Estimation of bowhead whale (Balaena mysticetus) population density using spatially explicit capture-recapture (SECR) methods.

Mary Woodcock Kroble
Friday 10 November 2017
Date: 18 June 2018
Time: 2:00 pm - 3:00 pm

Speaker: Gisela Cheoo (University of Lisbon)


Management and conservation of wildlife populations is a major concern. Population density is a key ecological variable when making adequate decisions about them. A variety of methods can be used for estimating density. Capture-recapture/mark-recapture (CR/MR) methods are a popular alternative, but ignoring the spatial component of captures has historically led to problems with resulting inferences on abundance. Spatially explicit capture-recapture (SECR) methods use the spatial information to solve two key problems of classical CR/MR: defining a precise study area where captures occur over and reducing unmodeled heterogeneity in capture probabilities.

Arrays of Directional Autonomous Seafloor Acoustic Recorders (DASARs) recorded bowhead whales’ calls through their migration corridor near the north Alaska coast. The available passive acoustic dataset was collected over 5 sites (with 3-11 sensors per site) and 8 years (2007-2014) via manual and automated analyses. In the former, trained staff classified the whale calls manually by listening to recordings and examining spectrograms, whereas in the latter these multi-year data sets were processed by a multi-stage detection, classification and localization algorithm.

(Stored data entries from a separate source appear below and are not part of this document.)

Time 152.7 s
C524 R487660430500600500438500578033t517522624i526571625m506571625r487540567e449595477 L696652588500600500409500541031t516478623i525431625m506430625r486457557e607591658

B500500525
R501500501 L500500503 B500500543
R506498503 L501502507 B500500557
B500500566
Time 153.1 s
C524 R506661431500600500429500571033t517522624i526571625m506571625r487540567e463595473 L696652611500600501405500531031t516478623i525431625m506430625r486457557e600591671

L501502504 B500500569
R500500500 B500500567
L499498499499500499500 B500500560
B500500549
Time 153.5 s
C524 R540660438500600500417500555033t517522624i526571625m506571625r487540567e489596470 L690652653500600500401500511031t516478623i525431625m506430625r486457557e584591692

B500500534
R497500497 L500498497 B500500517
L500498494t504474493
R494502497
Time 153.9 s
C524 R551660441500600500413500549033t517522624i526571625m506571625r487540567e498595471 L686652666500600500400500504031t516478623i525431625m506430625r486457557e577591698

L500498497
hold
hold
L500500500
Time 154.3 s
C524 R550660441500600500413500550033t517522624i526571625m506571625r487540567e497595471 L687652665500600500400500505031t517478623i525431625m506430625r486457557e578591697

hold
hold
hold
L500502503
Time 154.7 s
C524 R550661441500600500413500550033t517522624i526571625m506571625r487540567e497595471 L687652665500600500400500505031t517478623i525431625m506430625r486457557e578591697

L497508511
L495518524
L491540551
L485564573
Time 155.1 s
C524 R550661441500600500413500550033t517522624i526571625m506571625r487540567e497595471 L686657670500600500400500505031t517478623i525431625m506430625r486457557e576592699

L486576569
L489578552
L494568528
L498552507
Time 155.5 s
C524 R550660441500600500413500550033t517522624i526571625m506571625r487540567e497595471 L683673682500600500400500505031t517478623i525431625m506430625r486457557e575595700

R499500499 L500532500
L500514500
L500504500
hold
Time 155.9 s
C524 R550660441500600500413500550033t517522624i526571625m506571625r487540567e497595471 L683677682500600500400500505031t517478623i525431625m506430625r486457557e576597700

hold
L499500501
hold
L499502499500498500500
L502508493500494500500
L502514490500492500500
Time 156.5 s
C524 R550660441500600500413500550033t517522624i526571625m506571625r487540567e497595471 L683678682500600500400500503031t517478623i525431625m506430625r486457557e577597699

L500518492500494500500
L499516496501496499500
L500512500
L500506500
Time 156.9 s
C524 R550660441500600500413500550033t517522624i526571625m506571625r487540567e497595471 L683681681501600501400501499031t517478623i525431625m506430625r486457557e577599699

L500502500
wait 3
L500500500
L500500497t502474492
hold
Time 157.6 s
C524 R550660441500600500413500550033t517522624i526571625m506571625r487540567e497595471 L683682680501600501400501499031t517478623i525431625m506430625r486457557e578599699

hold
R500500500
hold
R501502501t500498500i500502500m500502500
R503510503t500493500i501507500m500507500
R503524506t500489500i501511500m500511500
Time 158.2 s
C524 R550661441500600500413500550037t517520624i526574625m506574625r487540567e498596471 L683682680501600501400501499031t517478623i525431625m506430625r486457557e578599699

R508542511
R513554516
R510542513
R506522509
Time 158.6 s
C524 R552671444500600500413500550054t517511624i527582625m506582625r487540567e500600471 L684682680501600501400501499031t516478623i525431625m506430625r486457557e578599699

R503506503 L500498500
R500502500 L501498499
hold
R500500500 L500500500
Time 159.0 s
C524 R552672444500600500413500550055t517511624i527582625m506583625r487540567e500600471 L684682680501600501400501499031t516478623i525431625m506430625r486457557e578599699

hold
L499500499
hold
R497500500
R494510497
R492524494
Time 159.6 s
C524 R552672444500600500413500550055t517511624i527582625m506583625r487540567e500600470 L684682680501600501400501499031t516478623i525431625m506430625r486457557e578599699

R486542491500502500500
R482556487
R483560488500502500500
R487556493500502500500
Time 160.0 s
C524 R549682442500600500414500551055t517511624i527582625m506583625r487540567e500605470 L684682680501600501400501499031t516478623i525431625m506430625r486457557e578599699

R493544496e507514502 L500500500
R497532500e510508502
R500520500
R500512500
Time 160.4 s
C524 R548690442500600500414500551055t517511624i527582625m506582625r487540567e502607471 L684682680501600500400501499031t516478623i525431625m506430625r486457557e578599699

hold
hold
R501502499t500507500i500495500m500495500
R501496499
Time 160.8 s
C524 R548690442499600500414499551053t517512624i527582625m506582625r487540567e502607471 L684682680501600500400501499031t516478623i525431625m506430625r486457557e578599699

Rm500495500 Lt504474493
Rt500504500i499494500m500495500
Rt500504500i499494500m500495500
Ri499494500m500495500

Manual data presents some pitfalls including false positives (in particular “singletons”, i.e., calls detected exclusively in one sensor) and non-independence among sensors (caused by human intervention) for density estimation. Automated data doesn’t suffer the non-independence issue but the false positive rate is approximately 6 times higher. Considering only automated data, we will discuss the contribution of singletons in the likelihood functions to estimate abundance, using the methods developed by Conn et al. (2011) (truncation of singletons and dealing with false positives via mixture models) as a starting point.  This dataset is also amenable to an extended SECR analysis, where bearing and received level information are also used, and this is possible future work.


Conn, P. B., Gorgone, A. M., Jugovich, A. R., Byrd, B. L., & Hansen, L. J. (2011). Accounting for transients when estimating abundance of bottlenose dolphins in Choctawhatchee Bay, Florida. The Journal of Wildlife Management, 75(3), 569-579.